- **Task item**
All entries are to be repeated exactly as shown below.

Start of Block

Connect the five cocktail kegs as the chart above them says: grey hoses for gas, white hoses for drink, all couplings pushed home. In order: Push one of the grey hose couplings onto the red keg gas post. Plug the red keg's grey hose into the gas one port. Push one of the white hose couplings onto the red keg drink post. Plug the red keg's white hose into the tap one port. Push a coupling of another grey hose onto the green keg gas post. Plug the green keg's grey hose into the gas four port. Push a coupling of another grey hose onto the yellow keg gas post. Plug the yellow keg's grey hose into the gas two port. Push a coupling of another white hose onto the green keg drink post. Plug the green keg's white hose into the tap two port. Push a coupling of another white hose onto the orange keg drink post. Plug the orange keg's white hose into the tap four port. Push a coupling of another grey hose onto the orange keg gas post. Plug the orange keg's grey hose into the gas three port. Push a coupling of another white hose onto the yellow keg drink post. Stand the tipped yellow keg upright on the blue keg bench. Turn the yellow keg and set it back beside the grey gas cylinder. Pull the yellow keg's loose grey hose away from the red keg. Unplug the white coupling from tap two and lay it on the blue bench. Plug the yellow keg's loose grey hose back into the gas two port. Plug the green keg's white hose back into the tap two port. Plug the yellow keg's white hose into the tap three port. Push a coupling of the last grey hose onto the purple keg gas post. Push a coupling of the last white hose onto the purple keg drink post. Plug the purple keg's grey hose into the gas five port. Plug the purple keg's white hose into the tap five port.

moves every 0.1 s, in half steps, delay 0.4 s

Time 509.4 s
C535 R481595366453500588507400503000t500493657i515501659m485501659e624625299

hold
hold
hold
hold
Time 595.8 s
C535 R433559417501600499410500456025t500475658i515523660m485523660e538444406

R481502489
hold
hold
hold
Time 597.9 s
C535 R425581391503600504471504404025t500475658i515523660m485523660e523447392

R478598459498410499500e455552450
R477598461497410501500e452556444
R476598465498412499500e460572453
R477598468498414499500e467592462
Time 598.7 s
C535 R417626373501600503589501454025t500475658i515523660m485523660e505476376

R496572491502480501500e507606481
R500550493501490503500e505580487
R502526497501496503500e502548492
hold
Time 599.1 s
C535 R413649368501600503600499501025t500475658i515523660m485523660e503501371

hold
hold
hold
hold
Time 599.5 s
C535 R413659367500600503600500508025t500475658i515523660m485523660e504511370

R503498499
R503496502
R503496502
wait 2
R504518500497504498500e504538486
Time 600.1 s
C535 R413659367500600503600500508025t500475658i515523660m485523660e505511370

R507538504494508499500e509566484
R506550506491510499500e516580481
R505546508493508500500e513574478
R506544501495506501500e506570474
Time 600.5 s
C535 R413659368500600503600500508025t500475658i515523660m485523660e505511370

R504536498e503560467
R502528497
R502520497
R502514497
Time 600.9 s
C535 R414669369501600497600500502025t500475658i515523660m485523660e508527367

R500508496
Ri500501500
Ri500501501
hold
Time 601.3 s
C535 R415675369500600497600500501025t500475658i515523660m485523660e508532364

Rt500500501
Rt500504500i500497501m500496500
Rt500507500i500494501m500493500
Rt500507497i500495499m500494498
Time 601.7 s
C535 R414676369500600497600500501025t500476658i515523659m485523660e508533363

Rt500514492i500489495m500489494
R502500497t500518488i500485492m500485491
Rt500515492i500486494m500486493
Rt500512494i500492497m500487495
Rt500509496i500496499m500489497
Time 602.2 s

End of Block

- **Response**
Connect the five cocktail kegs as the chart above them says: grey hoses for gas, white hoses for drink, all couplings pushed home. In order: Push one of the grey hose couplings onto the red keg gas post. Plug the red keg's grey hose into the gas one port. Push one of the white hose couplings onto the red keg drink post. Plug the red keg's white hose into the tap one port. Push a coupling of another grey hose onto the green keg gas post. Plug the green keg's grey hose into the gas four port. Push a coupling of another grey hose onto the yellow keg gas post. Plug the yellow keg's grey hose into the gas two port. Push a coupling of another white hose onto the green keg drink post. Plug the green keg's white hose into the tap two port. Push a coupling of another white hose onto the orange keg drink post. Plug the orange keg's white hose into the tap four port. Push a coupling of another grey hose onto the orange keg gas post. Plug the orange keg's grey hose into the gas three port. Push a coupling of another white hose onto the yellow keg drink post. Stand the tipped yellow keg upright on the blue keg bench. Turn the yellow keg and set it back beside the grey gas cylinder. Pull the yellow keg's loose grey hose away from the red keg. Unplug the white coupling from tap two and lay it on the blue bench. Plug the yellow keg's loose grey hose back into the gas two port. Plug the green keg's white hose back into the tap two port. Plug the yellow keg's white hose into the tap three port. Push a coupling of the last grey hose onto the purple keg gas post. Push a coupling of the last white hose onto the purple keg drink post. Plug the purple keg's grey hose into the gas five port. Plug the purple keg's white hose into the tap five port.

moves every 0.1 s, in half steps, delay 0.4 s

Time 509.4 s
C535 R481595366453500588507400503000t500493657i515501659m485501659e624625299

hold
hold
hold
hold
Time 595.8 s
C535 R433559417501600499410500456025t500475658i515523660m485523660e538444406

R481502489
hold
hold
hold
Time 597.9 s
C535 R425581391503600504471504404025t500475658i515523660m485523660e523447392

R478598459498410499500e455552450
R477598461497410501500e452556444
R476598465498412499500e460572453
R477598468498414499500e467592462
Time 598.7 s
C535 R417626373501600503589501454025t500475658i515523660m485523660e505476376

R496572491502480501500e507606481
R500550493501490503500e505580487
R502526497501496503500e502548492
hold
Time 599.1 s
C535 R413649368501600503600499501025t500475658i515523660m485523660e503501371

hold
hold
hold
hold
Time 599.5 s
C535 R413659367500600503600500508025t500475658i515523660m485523660e504511370

R503498499
R503496502
R503496502
wait 2
R504518500497504498500e504538486
Time 600.1 s
C535 R413659367500600503600500508025t500475658i515523660m485523660e505511370

R507538504494508499500e509566484
R506550506491510499500e516580481
R505546508493508500500e513574478
R506544501495506501500e506570474
Time 600.5 s
C535 R413659368500600503600500508025t500475658i515523660m485523660e505511370

R504536498e503560467
R502528497
R502520497
R502514497
Time 600.9 s
C535 R414669369501600497600500502025t500475658i515523660m485523660e508527367

R500508496
Ri500501500
Ri500501501
hold
Time 601.3 s
C535 R415675369500600497600500501025t500475658i515523660m485523660e508532364

Rt500500501
Rt500504500i500497501m500496500
Rt500507500i500494501m500493500
Rt500507497i500495499m500494498
Time 601.7 s
C535 R414676369500600497600500501025t500476658i515523659m485523660e508533363

Rt500514492i500489495m500489494
R502500497t500518488i500485492m500485491
Rt500515492i500486494m500486493
Rt500512494i500492497m500487495
Rt500509496i500496499m500489497
Time 602.2 s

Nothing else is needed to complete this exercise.